Risadinhas da turma .
- Não se diz " nóis mudemo " menino ! A gente deve dizer : nós mudamos , tá ?
- Tá fessora !
- No recreio , as chacotas dos colegas : Oi , nóis mudemo ! Até amanhã , nóis mudemo !
No dia seguinte , a mesma coisa : risadinhas , cochichos, gozações .
- Pai , não vô mais pra escola .
- Oxente ! Módi quê ?
Ouvida a história , o pai coçou a cabeça e disse :
- Meu fio , num deixa a escola por uma bobagem dessa . Não liga pras gozações da mininada ! Logo eles esquece .
Não esqueceram .
Na quarta-feira , dei pela falta do menino . Ele não apareceu no resto da semana, nem na segunda-feira seguinte . Aí me dei conta de que eu nem sabia o nome dele . Procurei no diário de classe e soube que se chamava Lúcio - L-ucio Rodrigues Barbosa . Achei o endereço. Longe , um dos últimos casebres do bairro .

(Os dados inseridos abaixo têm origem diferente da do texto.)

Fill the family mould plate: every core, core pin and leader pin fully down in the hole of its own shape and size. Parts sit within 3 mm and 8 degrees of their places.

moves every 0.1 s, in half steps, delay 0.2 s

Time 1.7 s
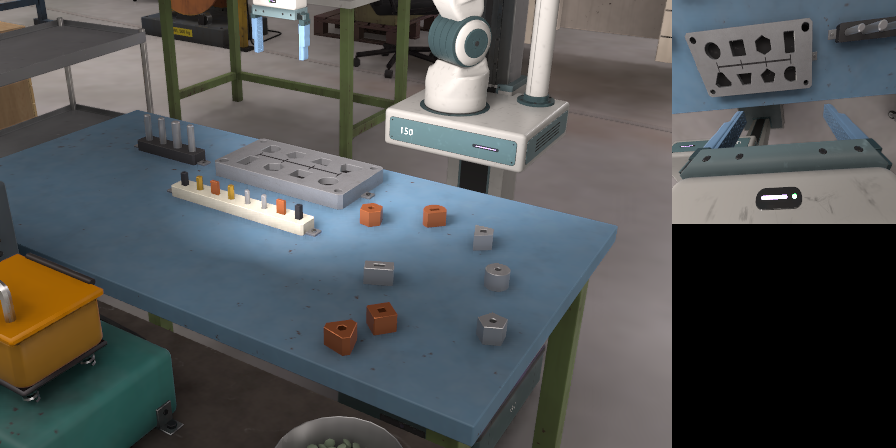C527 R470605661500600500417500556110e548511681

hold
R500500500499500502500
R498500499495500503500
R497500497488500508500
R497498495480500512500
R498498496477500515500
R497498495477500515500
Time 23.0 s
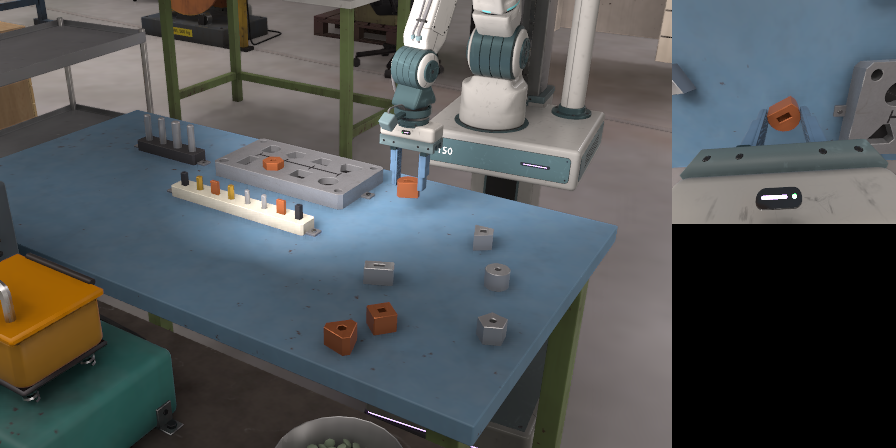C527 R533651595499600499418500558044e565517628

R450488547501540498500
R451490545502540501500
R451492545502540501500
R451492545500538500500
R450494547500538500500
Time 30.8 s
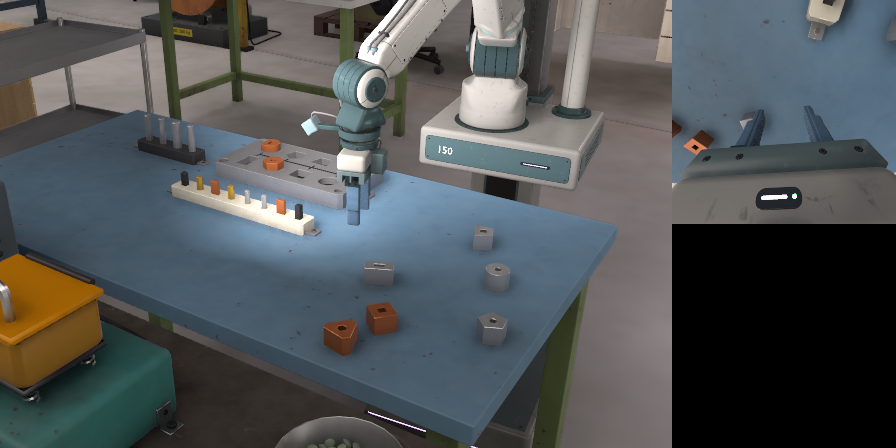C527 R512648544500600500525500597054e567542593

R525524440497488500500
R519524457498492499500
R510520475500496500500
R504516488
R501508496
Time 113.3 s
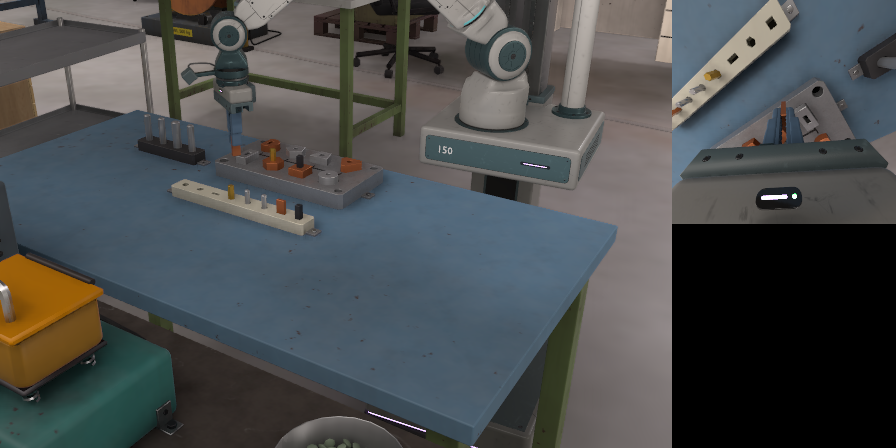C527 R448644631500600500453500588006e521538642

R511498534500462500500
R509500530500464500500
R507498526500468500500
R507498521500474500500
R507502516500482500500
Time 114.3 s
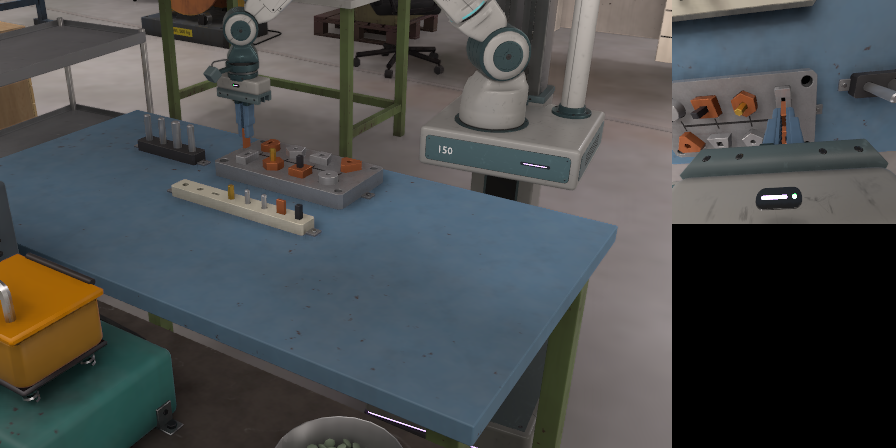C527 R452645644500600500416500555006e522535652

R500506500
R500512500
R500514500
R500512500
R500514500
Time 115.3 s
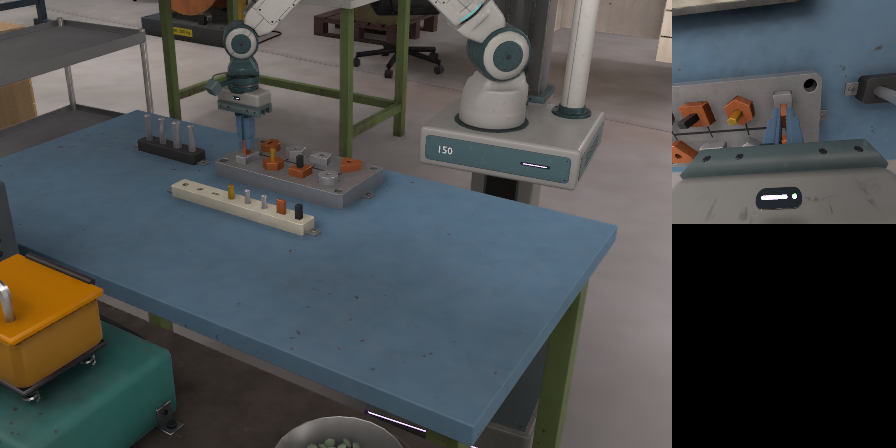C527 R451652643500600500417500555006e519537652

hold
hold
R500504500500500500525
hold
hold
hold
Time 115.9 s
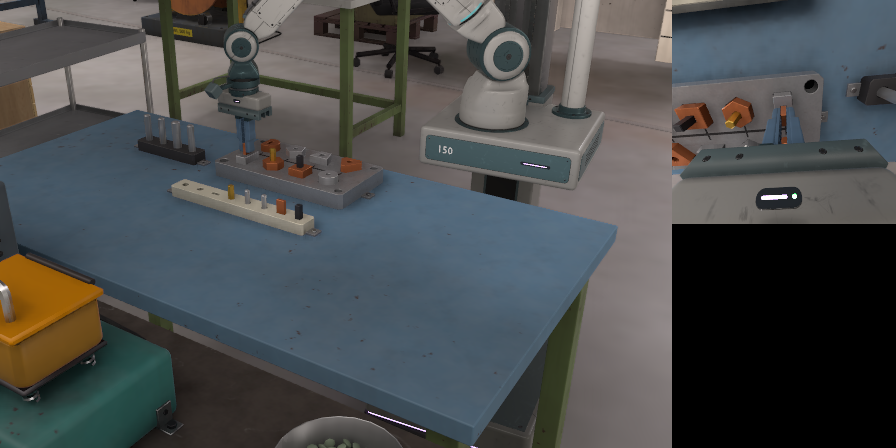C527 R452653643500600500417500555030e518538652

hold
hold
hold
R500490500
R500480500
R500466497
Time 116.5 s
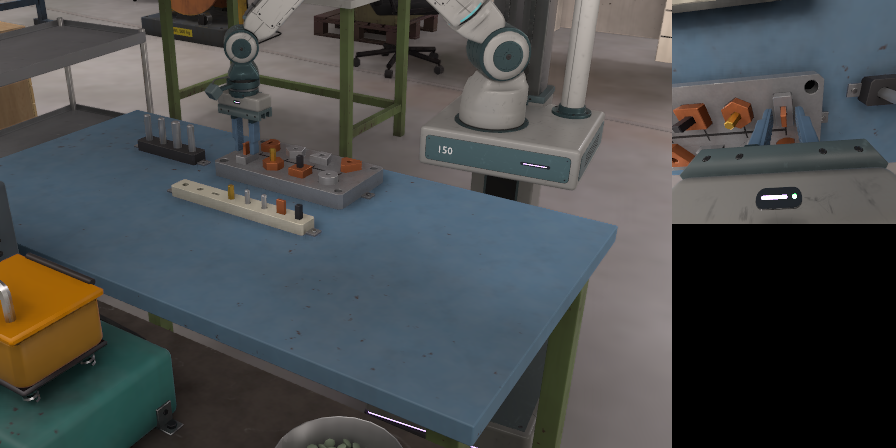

Fui lá , uma tarde . O rapazola tinha partido no dia anterior para cas de um tio , no sul do Pará .

- É , professora , meu fio não aguentou as gozações da mininada . Eu tentei fazê ele continuá , mas não teve jeito . Ele tava chatiado demais . Bosta de vida ! Eu devia di tê ficado na fazenda coa famia . Na cidade nóis não tem veis . Nóis fala tudo errado .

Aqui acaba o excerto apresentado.